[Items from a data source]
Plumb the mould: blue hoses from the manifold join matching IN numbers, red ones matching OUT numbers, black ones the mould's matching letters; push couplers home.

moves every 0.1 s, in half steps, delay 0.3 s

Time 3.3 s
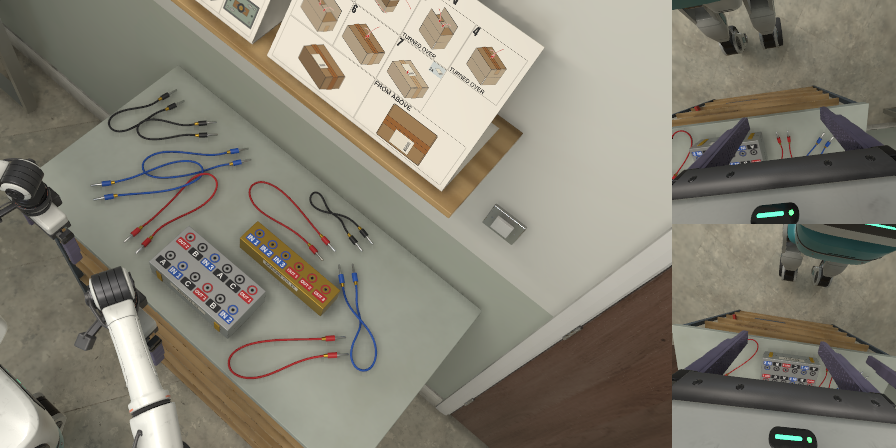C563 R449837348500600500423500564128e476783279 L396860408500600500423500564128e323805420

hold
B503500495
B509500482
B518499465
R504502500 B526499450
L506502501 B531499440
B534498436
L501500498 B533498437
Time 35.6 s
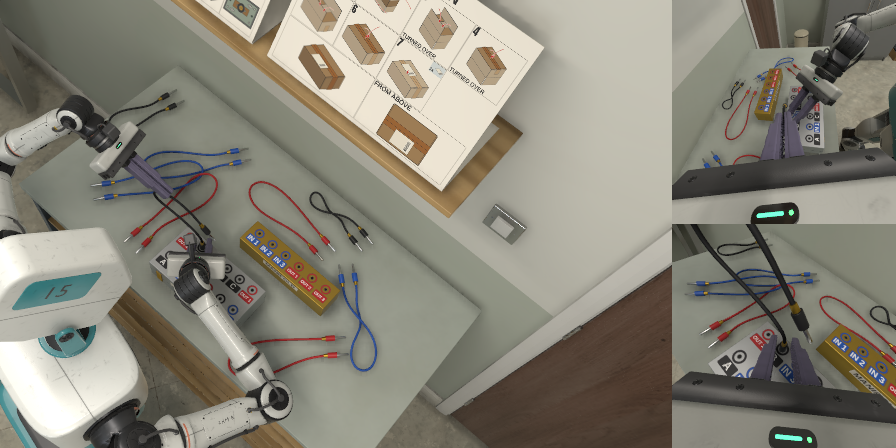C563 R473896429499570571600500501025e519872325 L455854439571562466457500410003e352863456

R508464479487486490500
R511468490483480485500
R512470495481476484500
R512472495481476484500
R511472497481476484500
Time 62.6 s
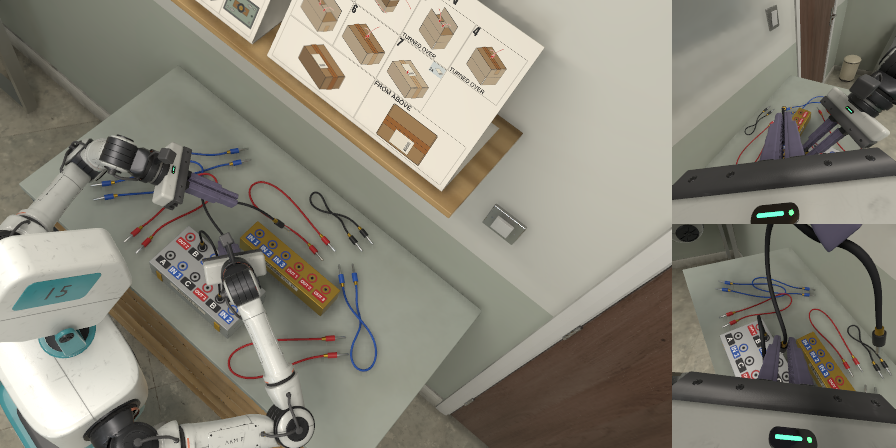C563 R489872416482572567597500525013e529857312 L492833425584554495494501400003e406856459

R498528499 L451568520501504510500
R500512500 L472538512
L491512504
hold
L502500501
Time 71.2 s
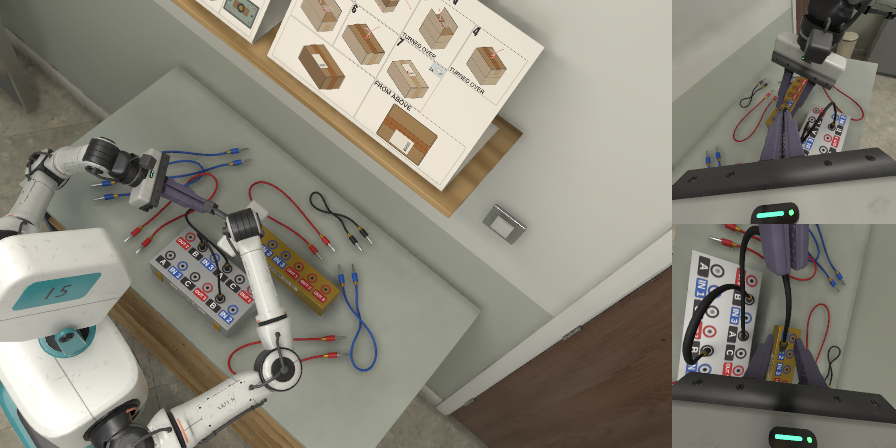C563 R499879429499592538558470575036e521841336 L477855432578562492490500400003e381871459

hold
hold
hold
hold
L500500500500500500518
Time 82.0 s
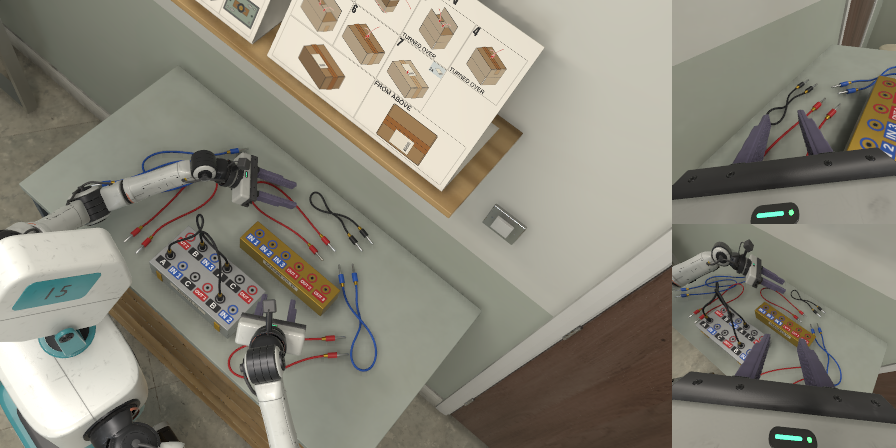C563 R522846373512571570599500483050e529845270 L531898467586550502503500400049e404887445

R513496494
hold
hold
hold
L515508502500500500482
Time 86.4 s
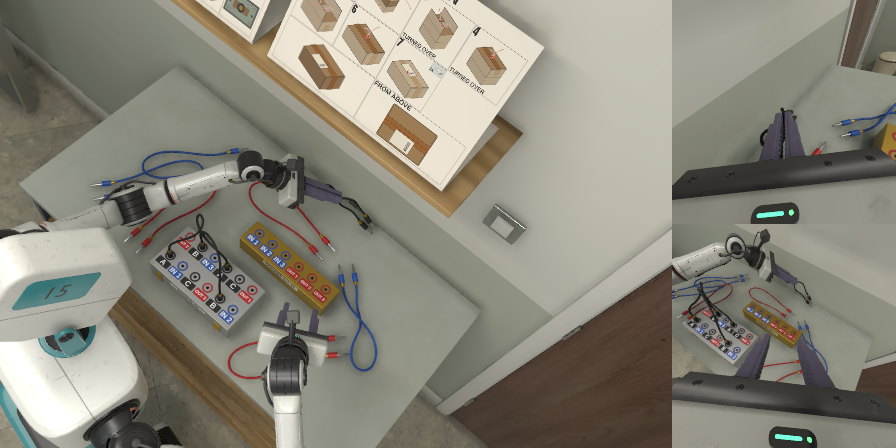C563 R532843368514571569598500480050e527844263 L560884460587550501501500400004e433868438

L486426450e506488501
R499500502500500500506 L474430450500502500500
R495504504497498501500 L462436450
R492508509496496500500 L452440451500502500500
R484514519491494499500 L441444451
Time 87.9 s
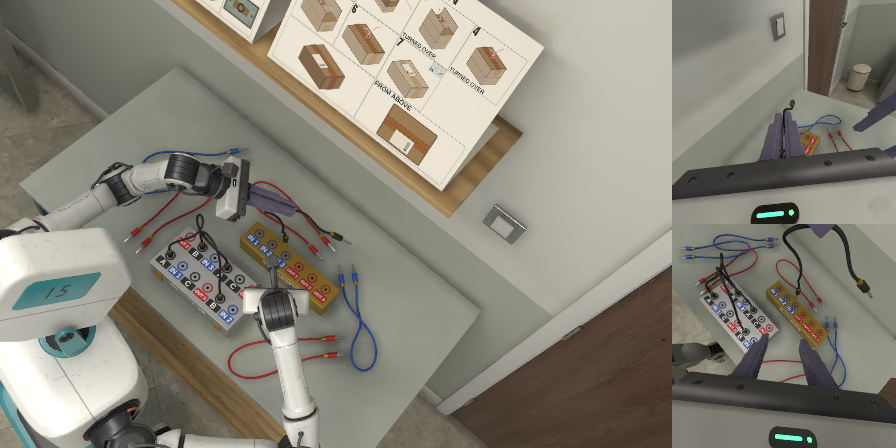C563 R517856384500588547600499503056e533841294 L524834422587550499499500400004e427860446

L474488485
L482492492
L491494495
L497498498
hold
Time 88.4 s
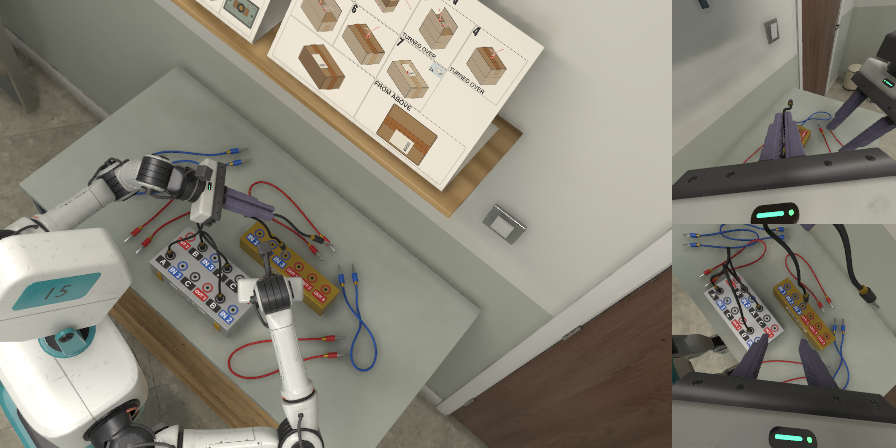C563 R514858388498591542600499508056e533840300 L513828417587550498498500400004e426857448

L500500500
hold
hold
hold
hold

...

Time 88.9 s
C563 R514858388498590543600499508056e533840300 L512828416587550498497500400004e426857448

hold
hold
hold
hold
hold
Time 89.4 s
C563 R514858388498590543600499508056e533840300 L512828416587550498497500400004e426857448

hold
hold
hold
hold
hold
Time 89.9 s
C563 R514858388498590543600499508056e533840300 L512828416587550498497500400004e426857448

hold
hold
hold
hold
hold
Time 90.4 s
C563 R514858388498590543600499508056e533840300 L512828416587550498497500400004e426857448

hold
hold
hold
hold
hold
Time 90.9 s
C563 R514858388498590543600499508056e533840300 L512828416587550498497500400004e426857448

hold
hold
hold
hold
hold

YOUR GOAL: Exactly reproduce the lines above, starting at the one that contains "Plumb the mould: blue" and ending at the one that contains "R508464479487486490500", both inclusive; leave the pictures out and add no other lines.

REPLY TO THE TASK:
Plumb the mould: blue hoses from the manifold join matching IN numbers, red ones matching OUT numbers, black ones the mould's matching letters; push couplers home.

moves every 0.1 s, in half steps, delay 0.3 s

Time 3.3 s
C563 R449837348500600500423500564128e476783279 L396860408500600500423500564128e323805420

hold
B503500495
B509500482
B518499465
R504502500 B526499450
L506502501 B531499440
B534498436
L501500498 B533498437
Time 35.6 s
C563 R473896429499570571600500501025e519872325 L455854439571562466457500410003e352863456

R508464479487486490500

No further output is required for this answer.